Para o bem ou para o mal, o Kings Of Leon hoje soa quase nada como a banda surgida no começo dos anos 2000 como uma "resposta sulista aos Strokes". Os fãs atentos vão perceber que se tratou de uma questão de sobrevivência. A crítica que incensou os rapazes na estréia quase simplória, Youth And Young Manhood , foi a mesma que em seguida os preteriu em nome de grupos de maior credibilidade "southern", como My Morning Jacket e Drive-By Truckers. No seu segundo disco, Aha Shake Heartbkeak , flertaram com o power pop (naquele que é seu melhor single até hoje, "The Bucket") e acrescentaram algum tempero pós-punk, sem deixar de lado suas inflexões musicais mais peculiares, como o sotaque dos antigos estados confederados e suas barbas/bigodes estilo Antigo Testamento. Em Because of the Times ocorreu a primeira mudança significativa, ao incorporarem acenos discretos ao indie rock (às vezes nem tão discretos: "Charmer" é possivelmente o momento mais Pixies ao qual uma banda de grande porte chegou desde o Nirvana). Em entrevistas, os rapazes não desapontaram seus fãs e deixaram claro que, sim, abusaram de drogas e sexo, e que a banda quase se desintegrou por isso.

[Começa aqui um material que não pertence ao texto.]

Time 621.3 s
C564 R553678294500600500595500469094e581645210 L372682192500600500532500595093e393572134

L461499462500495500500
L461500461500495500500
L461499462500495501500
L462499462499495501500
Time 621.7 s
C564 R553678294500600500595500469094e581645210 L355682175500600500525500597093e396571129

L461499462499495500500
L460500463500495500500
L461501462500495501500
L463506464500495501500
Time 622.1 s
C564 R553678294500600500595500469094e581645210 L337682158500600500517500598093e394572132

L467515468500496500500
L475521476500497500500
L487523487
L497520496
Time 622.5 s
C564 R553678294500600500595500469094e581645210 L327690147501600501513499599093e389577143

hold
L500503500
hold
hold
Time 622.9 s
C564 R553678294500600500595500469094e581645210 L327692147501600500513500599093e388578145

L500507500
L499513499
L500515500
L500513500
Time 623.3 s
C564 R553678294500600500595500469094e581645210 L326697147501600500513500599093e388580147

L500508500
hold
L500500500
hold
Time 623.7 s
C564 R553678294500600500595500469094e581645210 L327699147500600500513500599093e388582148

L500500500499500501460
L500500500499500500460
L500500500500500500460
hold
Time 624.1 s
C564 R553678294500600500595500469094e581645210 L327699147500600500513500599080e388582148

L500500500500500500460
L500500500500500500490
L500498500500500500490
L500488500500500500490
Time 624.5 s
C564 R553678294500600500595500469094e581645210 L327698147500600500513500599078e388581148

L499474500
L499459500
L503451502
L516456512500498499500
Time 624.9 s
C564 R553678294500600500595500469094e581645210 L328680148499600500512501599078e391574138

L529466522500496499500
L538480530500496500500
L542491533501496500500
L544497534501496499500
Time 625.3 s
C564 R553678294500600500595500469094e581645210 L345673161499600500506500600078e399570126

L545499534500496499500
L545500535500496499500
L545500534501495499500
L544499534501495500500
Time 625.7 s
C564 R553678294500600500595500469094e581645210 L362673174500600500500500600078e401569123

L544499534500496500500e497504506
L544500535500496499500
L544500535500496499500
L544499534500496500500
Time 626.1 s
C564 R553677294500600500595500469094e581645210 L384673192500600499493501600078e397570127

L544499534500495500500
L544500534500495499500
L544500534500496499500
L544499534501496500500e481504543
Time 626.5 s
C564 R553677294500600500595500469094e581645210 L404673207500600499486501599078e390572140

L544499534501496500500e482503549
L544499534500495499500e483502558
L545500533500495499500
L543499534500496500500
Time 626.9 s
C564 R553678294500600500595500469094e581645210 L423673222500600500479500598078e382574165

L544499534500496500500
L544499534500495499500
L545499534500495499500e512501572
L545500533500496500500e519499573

A sonoridade dos irmãos Followill nunca soou tão pronta para ecoar em um estádio como em Only By The Night , seu quarto disco, e tal mudança lhes cai bem. "Closer", a música de abertura, modula tanto em letra ("A sensação é tão boa, mas me sinto velho / 2000 anos de busca cobrando seu preço") quanto em sonoridade o tom sombrio e climático que se segue em outras dez faixas: solos e efeitos espaciais de guitarra, texturas eletrônicas abundantes, um tom atmosférico e denso que ainda assim mira no populismo. O disco tem lá sua cota de deslizes: "Use Somebody" parece ter tanta vontade de soar como U2 que resvala no Coldplay em seus instantes iniciais (atenção aos "Oh-oh-oahs" que acompanham o refrão, parecendo saídos direto de Viva La Vida).

Uma das principais pechas negativas associadas aos rapazes é sua previsibilidade, ahm, poética. E, realmente, Only... parece se esforçar apenas pela metade para dissipar essa noção: apesar da transformação sonora, referências à reputação de "rodo" dos rapazes do grupo não poderiam faltar, e eis que comparece "17" ("Oh, ela tem só dezessete anos"). Vulgaridade sempre foi um ponto importante na sonoridade da banda, e "Sex on Fire" é, apropriadamente, uma das melhores do álbum.

Only By The Night é um belo disco, embora tudo aponte para uma inevitável troca de público no que se refere à massa de fãs da banda, e embora os momentos reflexivos sejam imersos no tipo de culpa semi-adolescente que faz feministas espumarem de ódio.